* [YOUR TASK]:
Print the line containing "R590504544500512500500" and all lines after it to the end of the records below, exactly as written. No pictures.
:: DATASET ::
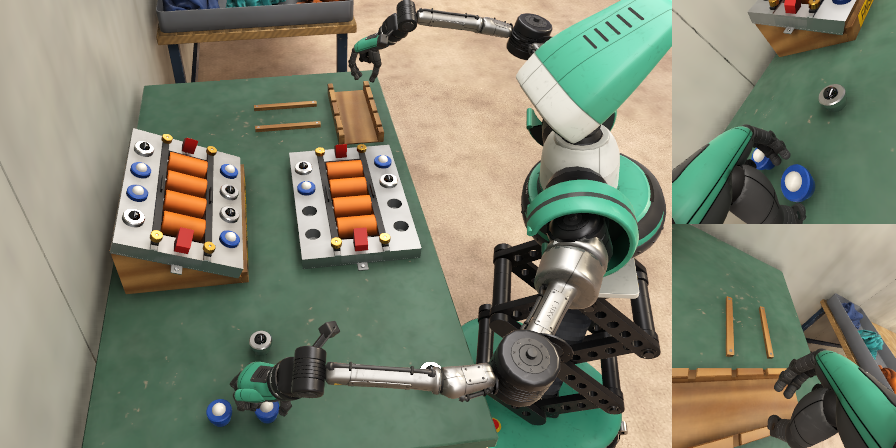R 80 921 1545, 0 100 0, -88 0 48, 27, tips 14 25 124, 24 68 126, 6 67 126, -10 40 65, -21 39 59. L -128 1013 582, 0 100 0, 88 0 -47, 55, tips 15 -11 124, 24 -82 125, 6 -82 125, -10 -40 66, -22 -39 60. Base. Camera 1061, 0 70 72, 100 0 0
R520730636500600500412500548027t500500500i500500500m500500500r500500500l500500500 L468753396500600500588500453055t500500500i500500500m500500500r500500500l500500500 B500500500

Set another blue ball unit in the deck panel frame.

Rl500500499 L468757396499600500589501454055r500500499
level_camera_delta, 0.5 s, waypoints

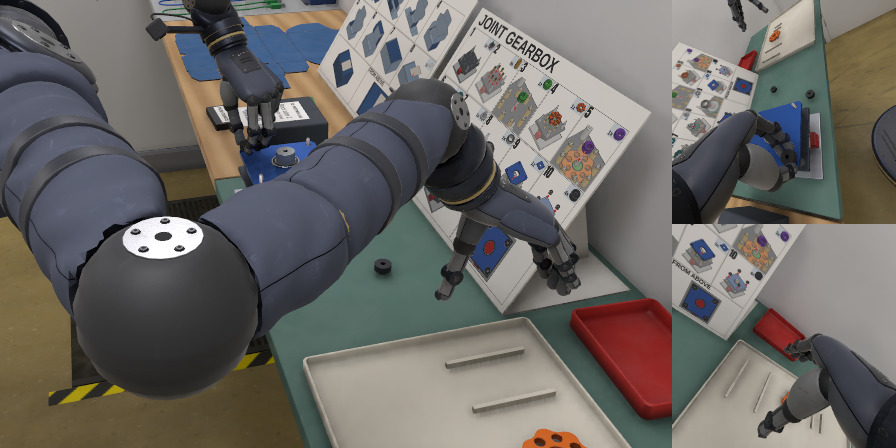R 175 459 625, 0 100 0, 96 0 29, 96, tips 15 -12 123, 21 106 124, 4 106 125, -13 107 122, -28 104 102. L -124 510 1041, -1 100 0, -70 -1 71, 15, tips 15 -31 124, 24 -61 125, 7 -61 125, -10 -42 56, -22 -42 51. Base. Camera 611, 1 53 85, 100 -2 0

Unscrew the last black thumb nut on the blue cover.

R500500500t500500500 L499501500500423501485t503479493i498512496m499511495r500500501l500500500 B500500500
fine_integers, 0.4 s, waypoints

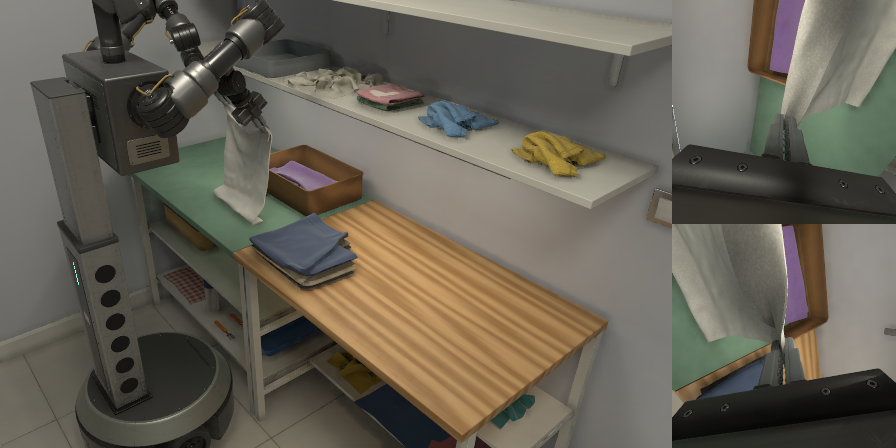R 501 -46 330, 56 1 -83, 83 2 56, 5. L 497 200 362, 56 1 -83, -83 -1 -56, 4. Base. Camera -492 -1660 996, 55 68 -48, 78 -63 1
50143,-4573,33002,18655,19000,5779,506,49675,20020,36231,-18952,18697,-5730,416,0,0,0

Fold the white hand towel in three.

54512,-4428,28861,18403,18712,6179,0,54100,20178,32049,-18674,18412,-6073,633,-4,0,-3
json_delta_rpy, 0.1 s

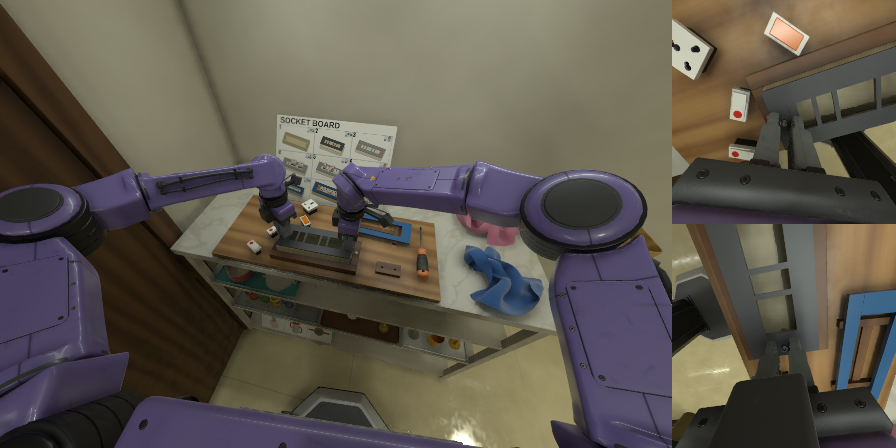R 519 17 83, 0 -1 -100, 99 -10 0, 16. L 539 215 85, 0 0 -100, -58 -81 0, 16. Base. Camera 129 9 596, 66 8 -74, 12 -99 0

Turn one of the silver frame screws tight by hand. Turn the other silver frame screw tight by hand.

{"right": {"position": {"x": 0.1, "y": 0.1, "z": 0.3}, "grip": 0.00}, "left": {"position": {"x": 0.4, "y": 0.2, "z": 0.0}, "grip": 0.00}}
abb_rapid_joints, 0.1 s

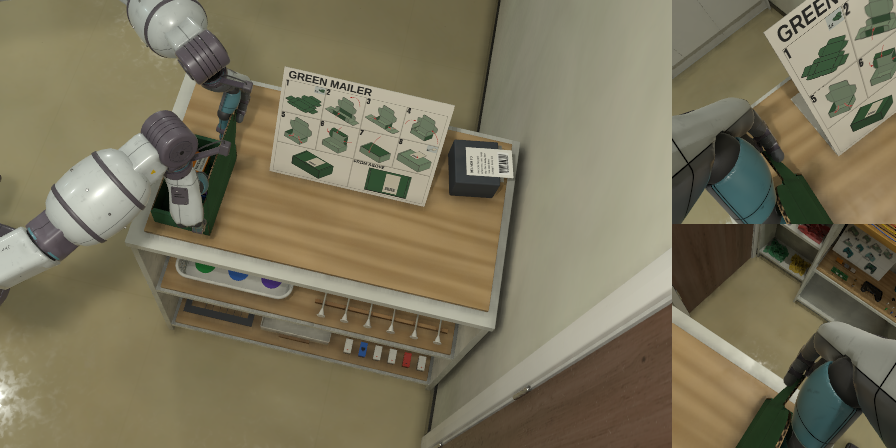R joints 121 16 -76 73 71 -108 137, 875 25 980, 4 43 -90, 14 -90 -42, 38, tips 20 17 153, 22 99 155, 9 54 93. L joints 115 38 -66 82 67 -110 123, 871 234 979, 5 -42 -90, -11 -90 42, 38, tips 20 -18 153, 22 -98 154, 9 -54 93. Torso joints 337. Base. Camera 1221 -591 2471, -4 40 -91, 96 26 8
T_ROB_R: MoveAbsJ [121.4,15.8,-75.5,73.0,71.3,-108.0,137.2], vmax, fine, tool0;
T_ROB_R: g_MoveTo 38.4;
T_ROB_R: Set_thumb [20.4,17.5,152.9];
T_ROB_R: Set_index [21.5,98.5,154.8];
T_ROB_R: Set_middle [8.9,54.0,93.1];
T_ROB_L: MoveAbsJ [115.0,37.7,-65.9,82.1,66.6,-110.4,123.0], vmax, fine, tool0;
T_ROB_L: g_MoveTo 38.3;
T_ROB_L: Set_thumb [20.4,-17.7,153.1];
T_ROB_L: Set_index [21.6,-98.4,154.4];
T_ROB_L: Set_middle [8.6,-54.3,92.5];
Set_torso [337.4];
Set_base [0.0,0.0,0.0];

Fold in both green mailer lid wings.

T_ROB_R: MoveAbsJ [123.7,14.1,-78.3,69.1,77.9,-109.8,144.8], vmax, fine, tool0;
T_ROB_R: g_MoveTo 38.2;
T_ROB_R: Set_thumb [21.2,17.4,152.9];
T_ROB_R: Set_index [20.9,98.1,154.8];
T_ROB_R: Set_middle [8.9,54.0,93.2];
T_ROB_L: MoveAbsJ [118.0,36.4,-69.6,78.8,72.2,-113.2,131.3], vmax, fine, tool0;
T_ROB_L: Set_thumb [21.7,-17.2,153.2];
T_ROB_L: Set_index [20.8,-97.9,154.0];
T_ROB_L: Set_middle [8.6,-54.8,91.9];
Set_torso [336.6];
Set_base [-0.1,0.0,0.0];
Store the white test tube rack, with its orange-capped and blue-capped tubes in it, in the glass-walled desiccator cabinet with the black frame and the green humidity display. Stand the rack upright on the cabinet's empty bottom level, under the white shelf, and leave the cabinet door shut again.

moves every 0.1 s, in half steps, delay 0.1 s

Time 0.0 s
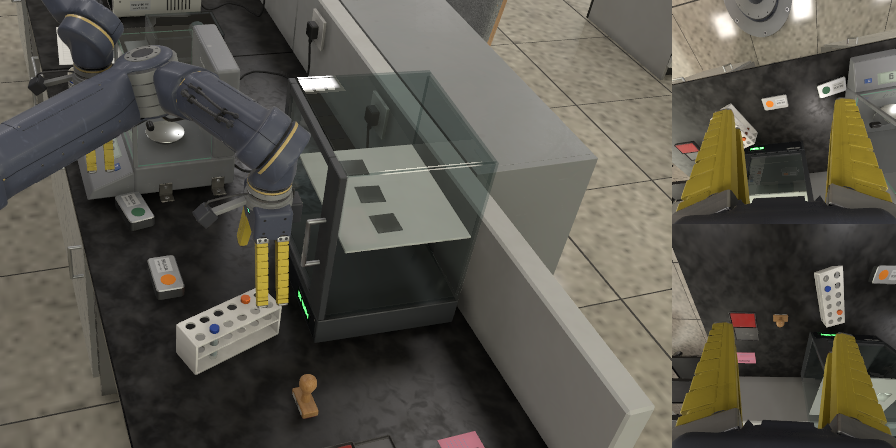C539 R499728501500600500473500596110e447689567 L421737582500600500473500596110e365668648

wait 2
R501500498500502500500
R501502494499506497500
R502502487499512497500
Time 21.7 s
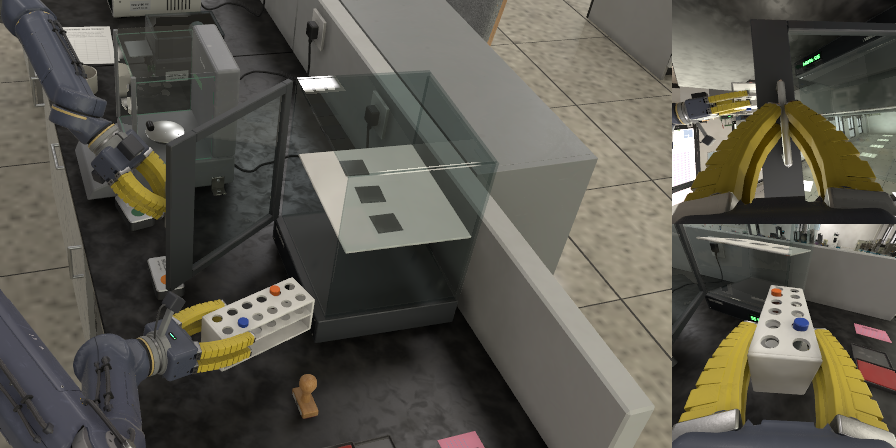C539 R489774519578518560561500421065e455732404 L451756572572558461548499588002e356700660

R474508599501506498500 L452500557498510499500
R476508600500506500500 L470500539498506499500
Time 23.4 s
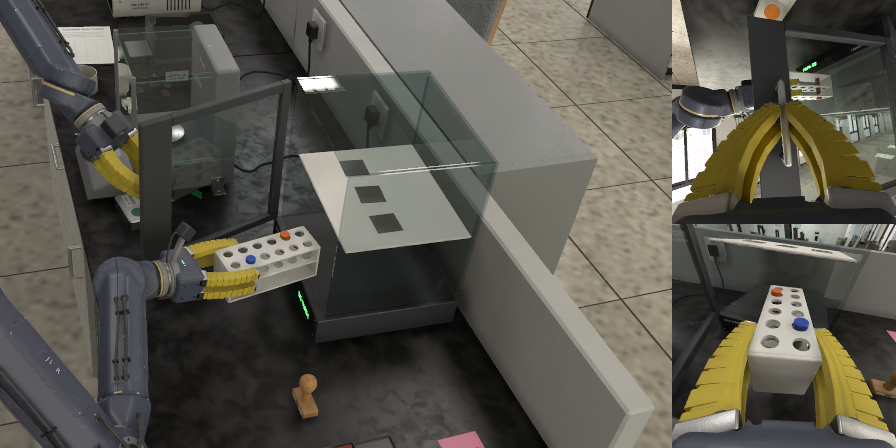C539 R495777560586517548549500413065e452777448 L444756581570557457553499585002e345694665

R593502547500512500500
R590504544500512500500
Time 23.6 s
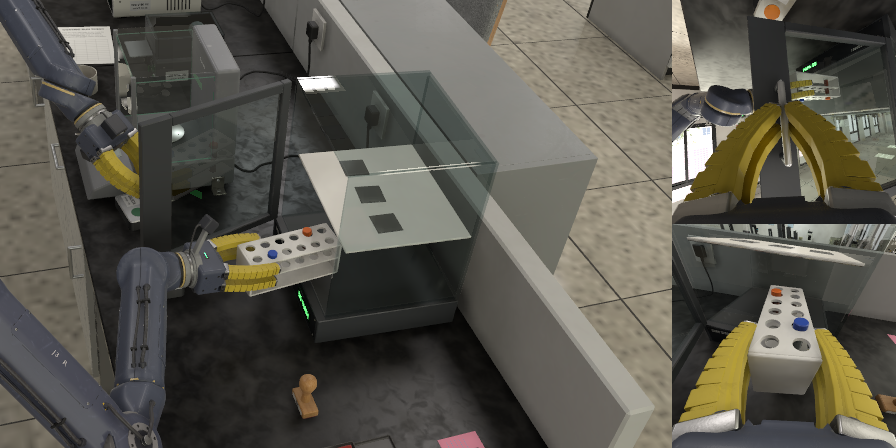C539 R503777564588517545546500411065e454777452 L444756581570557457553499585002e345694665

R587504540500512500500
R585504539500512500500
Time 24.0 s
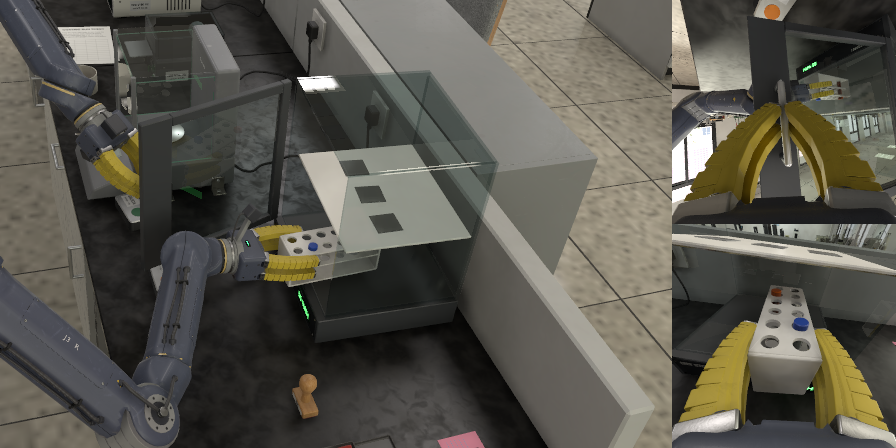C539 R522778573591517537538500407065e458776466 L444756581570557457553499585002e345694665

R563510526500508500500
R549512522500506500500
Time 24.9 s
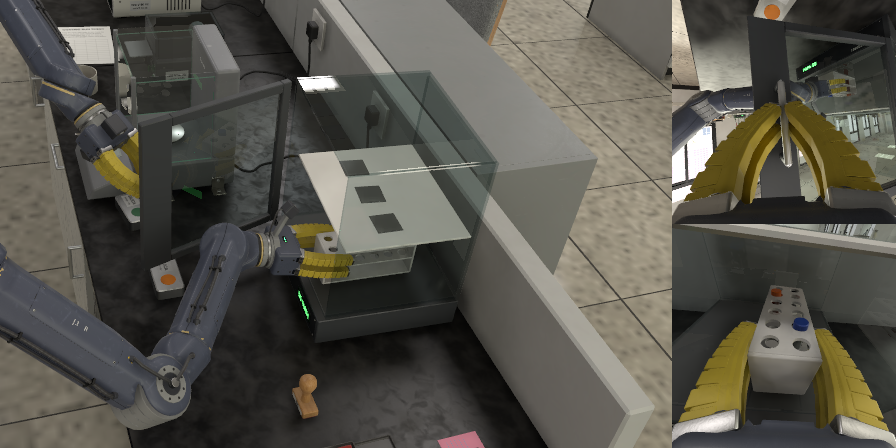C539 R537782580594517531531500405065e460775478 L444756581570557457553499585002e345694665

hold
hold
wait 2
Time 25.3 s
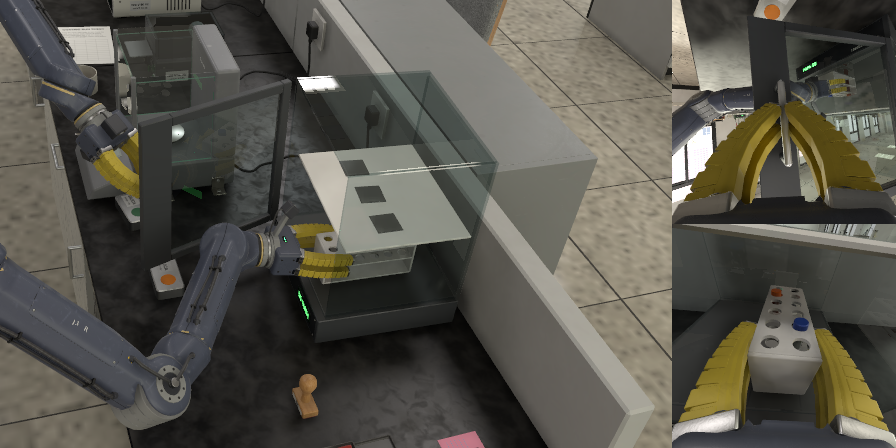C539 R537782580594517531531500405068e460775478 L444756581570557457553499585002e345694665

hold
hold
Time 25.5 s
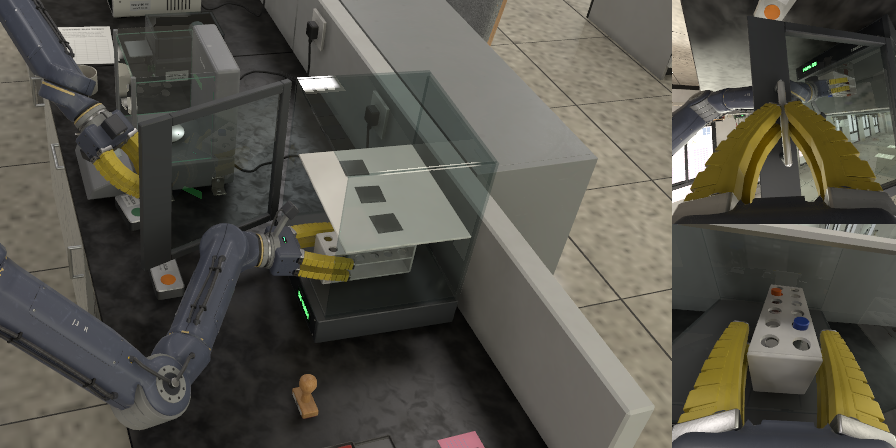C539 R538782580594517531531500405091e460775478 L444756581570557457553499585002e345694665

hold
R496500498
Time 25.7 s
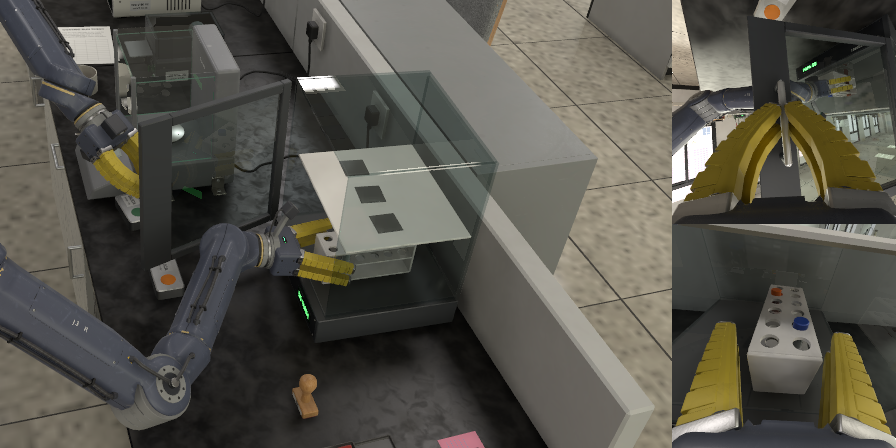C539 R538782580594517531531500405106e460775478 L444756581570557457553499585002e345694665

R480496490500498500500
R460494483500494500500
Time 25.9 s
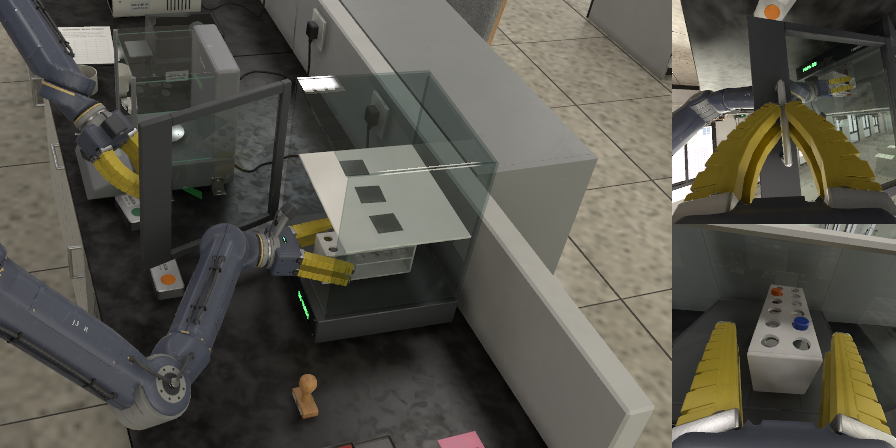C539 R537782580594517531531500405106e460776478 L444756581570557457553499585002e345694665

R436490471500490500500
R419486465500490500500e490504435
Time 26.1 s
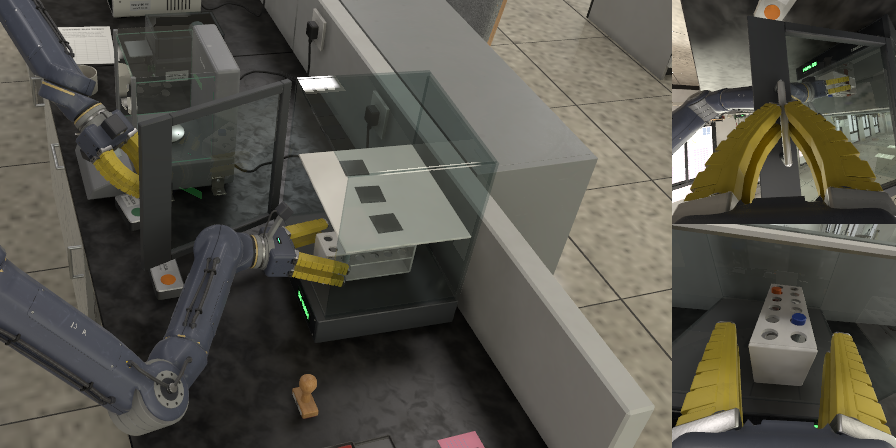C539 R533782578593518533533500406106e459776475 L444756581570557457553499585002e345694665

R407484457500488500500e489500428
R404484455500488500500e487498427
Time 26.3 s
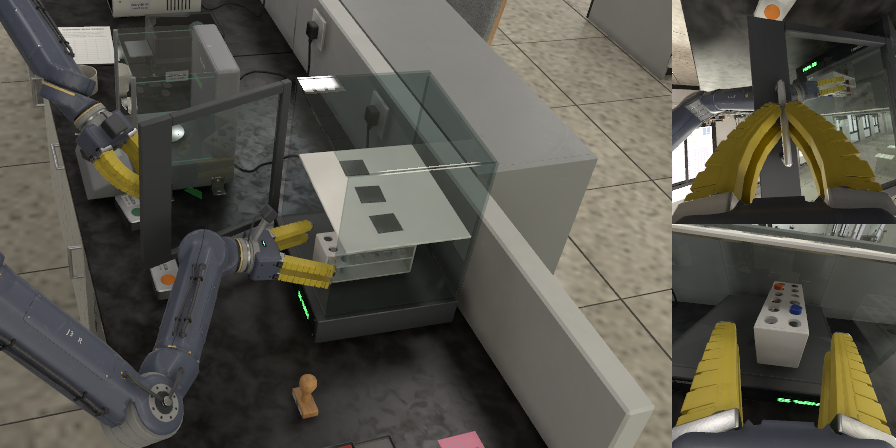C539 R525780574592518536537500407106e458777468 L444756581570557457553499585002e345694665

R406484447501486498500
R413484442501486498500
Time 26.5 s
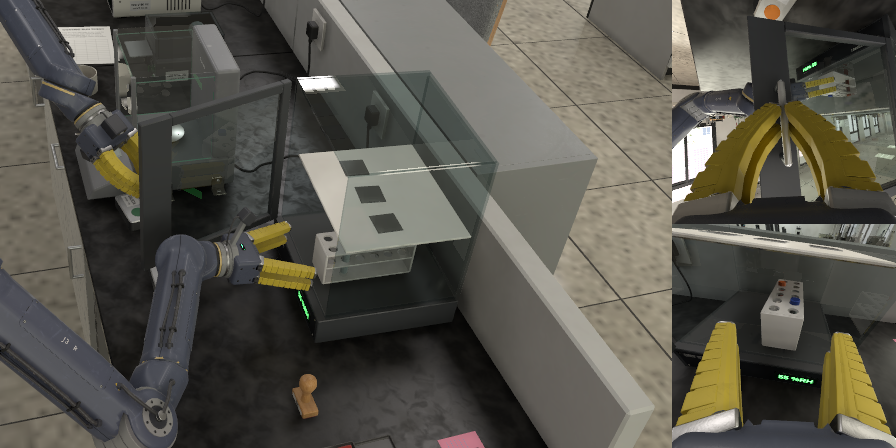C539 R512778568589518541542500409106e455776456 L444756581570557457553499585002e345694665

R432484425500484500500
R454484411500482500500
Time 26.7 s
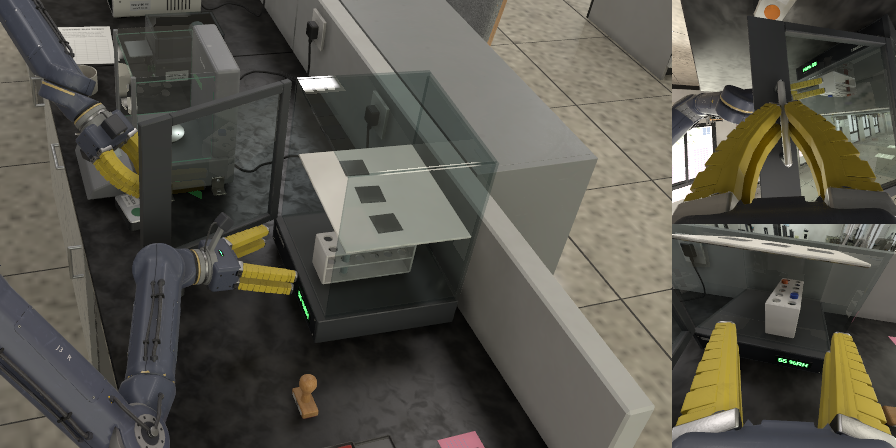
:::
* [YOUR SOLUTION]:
R590504544500512500500
Time 23.6 s
C539 R503777564588517545546500411065e454777452 L444756581570557457553499585002e345694665

R587504540500512500500
R585504539500512500500
Time 24.0 s
C539 R522778573591517537538500407065e458776466 L444756581570557457553499585002e345694665

R563510526500508500500
R549512522500506500500
Time 24.9 s
C539 R537782580594517531531500405065e460775478 L444756581570557457553499585002e345694665

hold
hold
wait 2
Time 25.3 s
C539 R537782580594517531531500405068e460775478 L444756581570557457553499585002e345694665

hold
hold
Time 25.5 s
C539 R538782580594517531531500405091e460775478 L444756581570557457553499585002e345694665

hold
R496500498
Time 25.7 s
C539 R538782580594517531531500405106e460775478 L444756581570557457553499585002e345694665

R480496490500498500500
R460494483500494500500
Time 25.9 s
C539 R537782580594517531531500405106e460776478 L444756581570557457553499585002e345694665

R436490471500490500500
R419486465500490500500e490504435
Time 26.1 s
C539 R533782578593518533533500406106e459776475 L444756581570557457553499585002e345694665

R407484457500488500500e489500428
R404484455500488500500e487498427
Time 26.3 s
C539 R525780574592518536537500407106e458777468 L444756581570557457553499585002e345694665

R406484447501486498500
R413484442501486498500
Time 26.5 s
C539 R512778568589518541542500409106e455776456 L444756581570557457553499585002e345694665

R432484425500484500500
R454484411500482500500
Time 26.7 s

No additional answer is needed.